Standing in the shadow walking blind

Standing in the shadow walking blind November 22, 2015

• I’ve only seen the first three episodes of Jessica Jones so far. It’s not a spoiler to explain that the premise involves a super-powered villain who can exert control over the minds of others. This is a device I’ve seen in dozens, maybe hundreds, of stories before — so many times that it has become almost a cliché. Set all of those aside. Here is what that really would mean, and it is deeply unsettling and terrifying in a way that none of those many, many other versions of that story have been.

This is storytelling that requires a trigger warning. I mean that seriously, and also as a high compliment to everything I’ve seen so far from Melissa Rosenberg, Krysten Ritter and David Tennant.

Ruth Krall: “I know what it means to trust the violence one knows more than the calm one wants to know.”

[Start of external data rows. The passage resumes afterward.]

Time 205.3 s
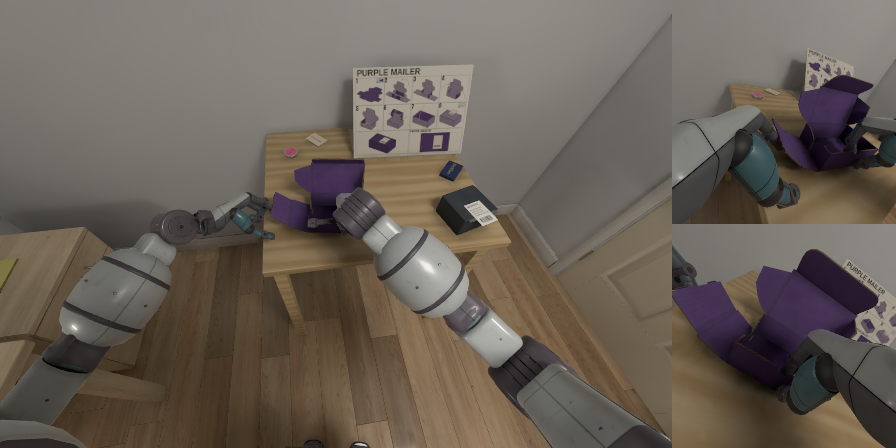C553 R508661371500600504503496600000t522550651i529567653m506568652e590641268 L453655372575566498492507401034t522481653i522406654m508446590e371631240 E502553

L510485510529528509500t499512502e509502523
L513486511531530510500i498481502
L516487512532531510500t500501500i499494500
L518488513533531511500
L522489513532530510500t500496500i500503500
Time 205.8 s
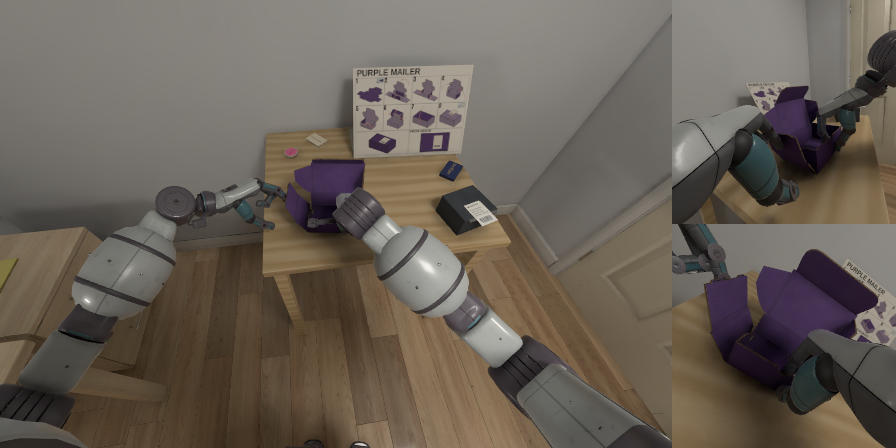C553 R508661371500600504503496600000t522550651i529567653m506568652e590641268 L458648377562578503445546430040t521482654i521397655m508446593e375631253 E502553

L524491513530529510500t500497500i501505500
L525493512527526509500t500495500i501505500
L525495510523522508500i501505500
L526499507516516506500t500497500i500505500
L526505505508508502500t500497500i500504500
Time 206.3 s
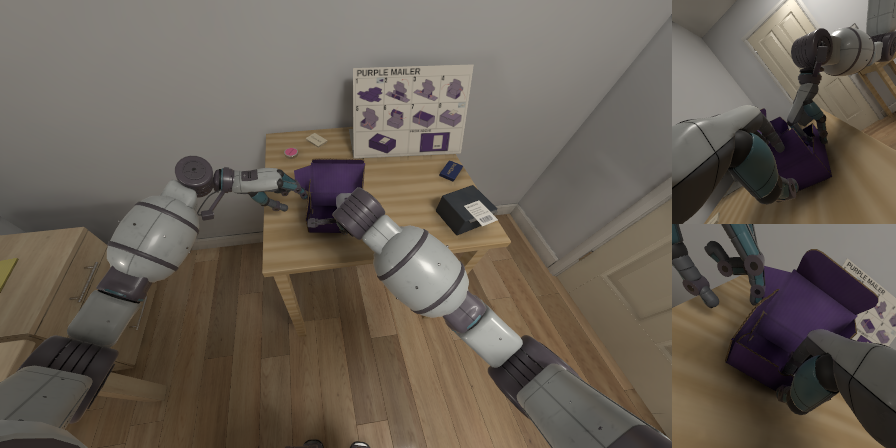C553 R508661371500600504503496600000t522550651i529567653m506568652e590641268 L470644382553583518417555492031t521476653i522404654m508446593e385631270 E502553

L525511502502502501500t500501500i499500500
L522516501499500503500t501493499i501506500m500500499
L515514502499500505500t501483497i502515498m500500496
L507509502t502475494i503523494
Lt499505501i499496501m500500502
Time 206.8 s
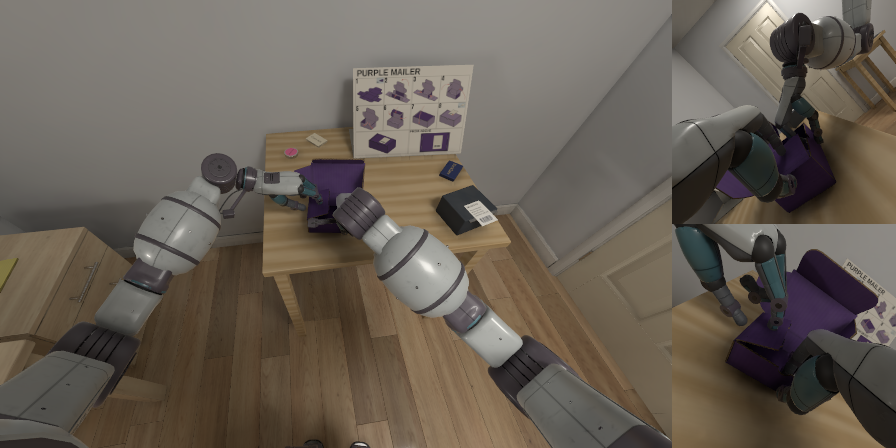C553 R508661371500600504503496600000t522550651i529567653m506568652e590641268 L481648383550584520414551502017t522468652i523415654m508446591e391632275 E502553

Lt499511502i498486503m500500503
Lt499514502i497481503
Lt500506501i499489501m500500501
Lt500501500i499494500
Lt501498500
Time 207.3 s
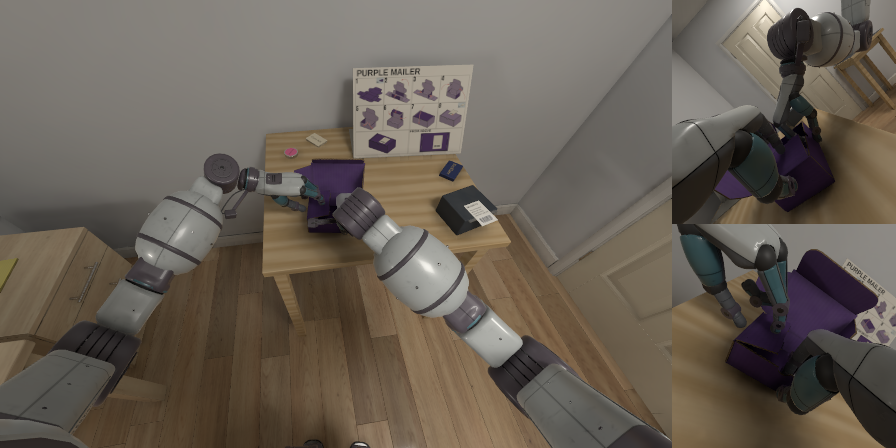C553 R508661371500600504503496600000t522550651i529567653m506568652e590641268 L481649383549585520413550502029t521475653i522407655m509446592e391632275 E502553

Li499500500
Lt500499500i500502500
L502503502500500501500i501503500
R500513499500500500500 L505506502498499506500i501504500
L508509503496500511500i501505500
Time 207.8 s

• The Slacktivixen decorates our porch with pumpkins every fall, which we usually leave there until after Thanksgiving when I toss them into the woods out back for the deer before I put up the Christmas lights. This year the deer were impatient.

Pumpkin

Pulled into the driveway yesterday morning and took that photo through the car window from about 10 feet away. She seemed torn between “Human! Run!” and “Pumpkin. Delicious.” And opted for the latter.

This is also why last year’s experiment with a lovely autumnal flint corn wreath on the front door ended badly.

• Katie Barnes traces the dynastic line from Molly Ringwald to Julia Stiles and calls for a restoration of the empty throne. Yes, please.

• The Jar-Jar Binks theory that explains it all. Brilliant. Mad. Semi-plausible.

• Is Vic Berger being uncharitable here by editing The Jim Bakker Show to make the doomsday televangelist appear even more ridiculous? Maybe, but that’s only possible because Bakker has given him so very much material to work with:

Bakker’s latest scheme involves peddling survivalist-prepper bulk food supplies to his fearful and gullible followers. This is the work of a predatory, exploitative con-artist. But on another level, it at least involves a consistent logic based on the End Times, “Tribulation Saints” nonsense of his psychedelic eschatological belief system. It makes a kind of perverse sense to anyone who’s read the Left Behind books, believing them to be gospel, while still wondering why Buck and Rayford and the rest of the idiots in the “Tribulation Force” never bother stockpiling food.

• “You have to admit: That’s a great euphemism for a collection of future Christian donors.” Yep. Just as the telephone created the “prayer chain” as a vehicle for sanctioned, sanctimonious gossip, so too did the rise of direct-mail database ecclesiology turn “prayer” into a fundraising machine.